Les animaux proviennent d’élevages. La procédure sera réalisée au sein même de l’élevage. Tous les animaux restent vivants à la fin de la procédure et ils resteront dans leur élevage.
Application de la règle des "3R"
1. Remplacement
Ce projet est une étude terrain et il n’existe pas d’alternative in vitro pour répondre à notre problématique. Par ailleurs, il n’est pas envisageable de recourir à un modèle d’infection expérimentale qui nécessiterait l’utilisation d’animaux à des fins scientifiques car l’objectif est bien de coupler les données pharmacocinétiques à l’exposition du microbiote dans un contexte d’élevage.
2. Réduction
Le nombre d’individus est le strict minimum pour réaliser une étude statistique. Le résultat de nos études statistiques d’une étude précédente démontrent que 3 élevages avec 16 animaux par élevage est le minimum pour pouvoir interpréter les résultats, en particulier ceux concernant les modifications du microbiote.
3. Raffinement
Il est indispensable que ce projet soit mené au sein de différents élevages avec plusieurs animaux dans chaque élevage pour des questions de représentativité du microbiote au sein de l’élevage. Le prélèvement de fèces par le rectum peut induire un stress pour le veau. Cependant, cette technique est la seule qui préserve la contamination environnementale de l’échantillon, condition fondamentale pour l’analyse bactériologique. D’autre part, la pose d’un cathéter à la jugulaire est un acte courant lors de la prise en charge médicale des veaux notamment lors de gastro-entérite néonatale. Bien que non réalisé en routine pour la prise en charge des omphalites, cet acte induit une douleur et un stress modéré et de courte durée pendant la pose du cathéter. Par ailleurs, il sera moins contraignant que de réaliser des prises de sang à intervalle rapproché. Une fois le cathéter mis en place, les prélèvements sanguins sont facilités et beaucoup moins douloureux pour le veau qu’en l’absence de cathéter. Les cathéters ne seront mis en place que pour une durée de 24 h, ce qui limite très fortement les risques de phlébite. Néanmoins, en cas de détection d’une zone indurée ou douloureuse au niveau du site de pose du cathéter, le veau sera exclu de l’étude et pris en charge par le vétérinaire praticien de l’élevage.

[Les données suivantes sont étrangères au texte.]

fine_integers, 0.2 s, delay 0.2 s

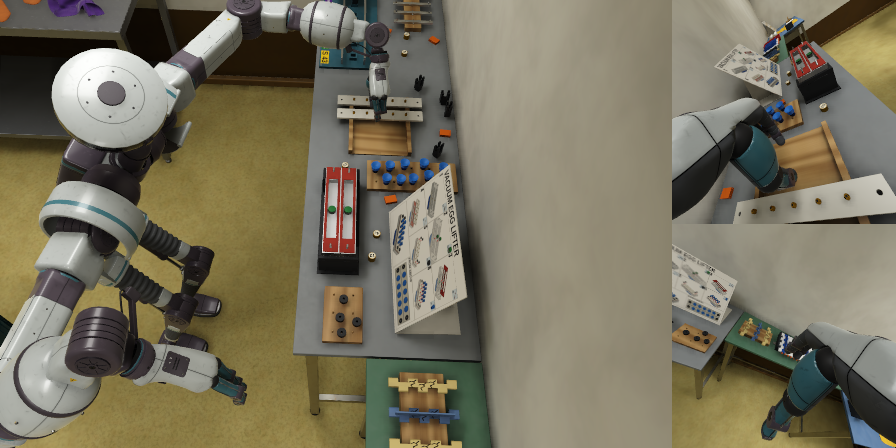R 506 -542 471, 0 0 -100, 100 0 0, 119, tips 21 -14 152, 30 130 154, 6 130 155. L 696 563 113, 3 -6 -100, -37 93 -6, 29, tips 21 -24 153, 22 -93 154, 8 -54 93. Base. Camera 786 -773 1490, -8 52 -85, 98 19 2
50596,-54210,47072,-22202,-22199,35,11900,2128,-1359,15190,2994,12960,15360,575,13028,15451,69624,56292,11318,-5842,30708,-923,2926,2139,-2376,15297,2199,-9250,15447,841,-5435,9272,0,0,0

Les signes physiologiques suivants chez les veaux traités pour omphalite permettront de retirer l’animal de l’essai: – Persistance d’une hyperthermie (température supérieure à 40° entre 24 à 48h après la mise en place du traitement ATB + AINS) – Arrêt de prise alimentaire ou non reprise de l’alimentation dans les 24 à 48h après la mise en place du traitement – Émission de selle avec méléna (selles de couleurs noires) Les signes physiologiques suivants chez les veaux contrôles permettront de retirer l’animal de l’essai: – Émission de selle avec méléna (selles de couleurs noires) – Arrêt de prise alimentaire En cas de retrait de l’animal, alors le vétérinaire pourra modifier le traitement du veau malade et/ou du veau non malade.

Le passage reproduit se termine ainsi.